Specify accuracy required. Let’s go
He scanted some of the laborious traditional techniques, such as contour integration, because he had so often found—winning bets in the process—that he could handle most such integrals directly by frontal assault. Whether he would succeed in conveying such skills to his students was a question that worried some of his colleagues as they watched Feynman plow apart the mathematical-methods syllabus. Nevertheless, during the few years that he taught the course, it drew some of the younger members of the physics and mathematics faculty along with the captive graduate students. The coolest among them had to feel the jolt of an examination problem that began, “In an atom bomb in the form of a cylinder radius a, height 2π, the density of neutrons n …” The students found themselves in the grip of a theorist whose obsession with mathematical methods concerned the uneasy fir
st principles of quantum mechanics. Again and again he showed his affinity with the purest core issues of the propagation of sound and light. He drove his students through calculations of the total intensity of radiation in all directions when emitted by a periodic source; through the reluctant visualization of vectors, matrices, and tensors; through the summations of infinite series that sometimes converged and sometimes failed to converge, running inconveniently off toward infinity.
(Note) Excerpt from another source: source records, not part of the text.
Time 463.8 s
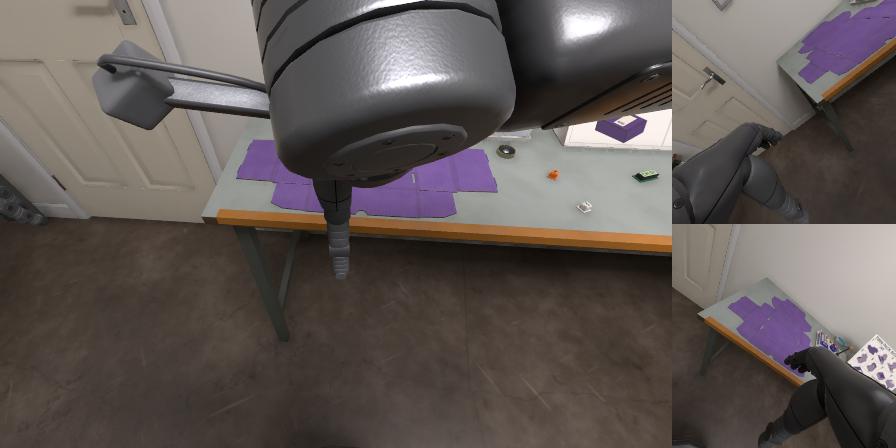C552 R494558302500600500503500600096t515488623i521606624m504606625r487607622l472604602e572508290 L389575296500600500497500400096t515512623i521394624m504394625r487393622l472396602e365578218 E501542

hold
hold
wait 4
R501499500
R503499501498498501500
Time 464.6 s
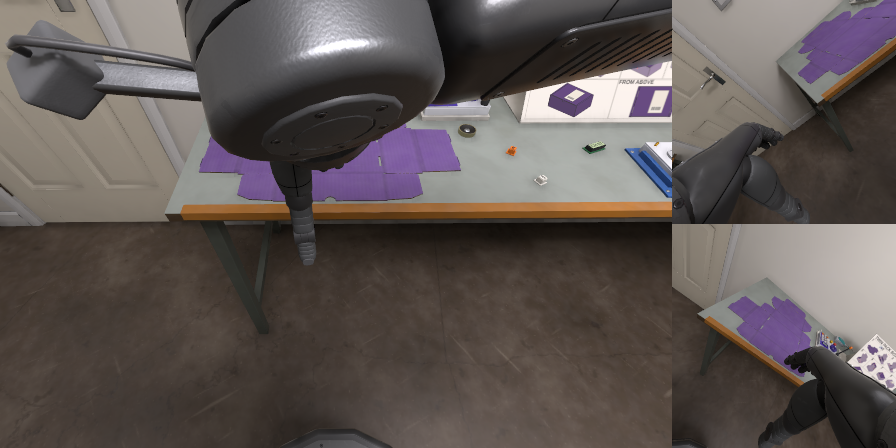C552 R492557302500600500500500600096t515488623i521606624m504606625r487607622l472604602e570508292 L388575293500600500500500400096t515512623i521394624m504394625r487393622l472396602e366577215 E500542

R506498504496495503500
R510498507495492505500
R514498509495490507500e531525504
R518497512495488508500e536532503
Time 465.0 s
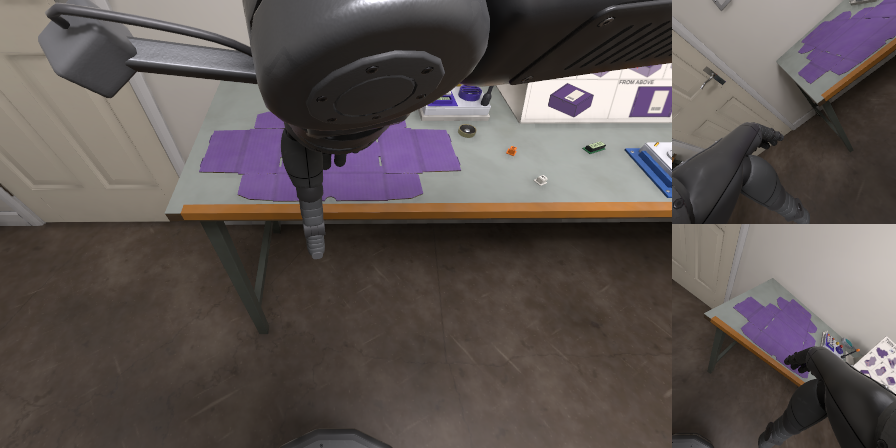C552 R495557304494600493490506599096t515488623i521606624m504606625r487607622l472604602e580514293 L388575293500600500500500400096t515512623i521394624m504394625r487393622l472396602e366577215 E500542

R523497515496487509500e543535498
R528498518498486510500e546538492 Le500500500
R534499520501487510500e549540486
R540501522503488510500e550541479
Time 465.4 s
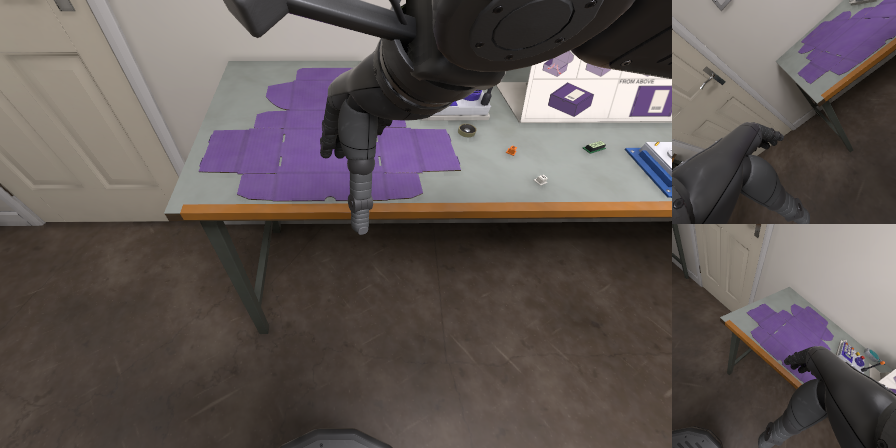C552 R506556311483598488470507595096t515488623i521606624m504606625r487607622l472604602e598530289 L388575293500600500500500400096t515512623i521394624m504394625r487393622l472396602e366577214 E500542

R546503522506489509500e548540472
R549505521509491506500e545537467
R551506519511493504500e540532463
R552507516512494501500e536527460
Gradually he settled in at Cornell, though he still made no progress on his theoretical research. The atomic bomb was on his mind, and he went on the local radio to speak about it in unadorned language. Announcer: Last week Dr. Feynman told you what one atom bomb did to Hiroshima, and what one bomb would do to Ithaca … The interviewer asked about atomic-powered automobiles. Many listeners, he said, were awaiting the day when they could slip a spoonful of uranium into the tank and thumb their noses at the filling stations. Feynman said he doubted the practicality of that—“the rays emitted by the fission of the uranium in the engine would kill the driver.” Still, he had spent time working out other applications of nuclear power. At Los Alamos he had invented a type of fast reactor for generating electric power and had patented it (in the government’s behalf). He was also thinking about space travel. “Dear Sir,” he wrote to a physicist colleague as 1945 came to a close, “I believe that interplanetary travel is now (with the release of atomic energy) a definite possibility.” He had a radically quirky, almost flaky, proposal. Rocket propulsion would not be the answer, he said. It was fundamentally limited by the temperature and atomic weight of the propulsive gas, the temperature in turn being limited by the ability of metal to withstand heat. He predicted—anticipating the ungainly disposable boosters and giant fuel tanks that became the curse of space travel thirty years in the future—that the weight and bulk of fuel would exceed by too many times the weight and bulk of the vehicle.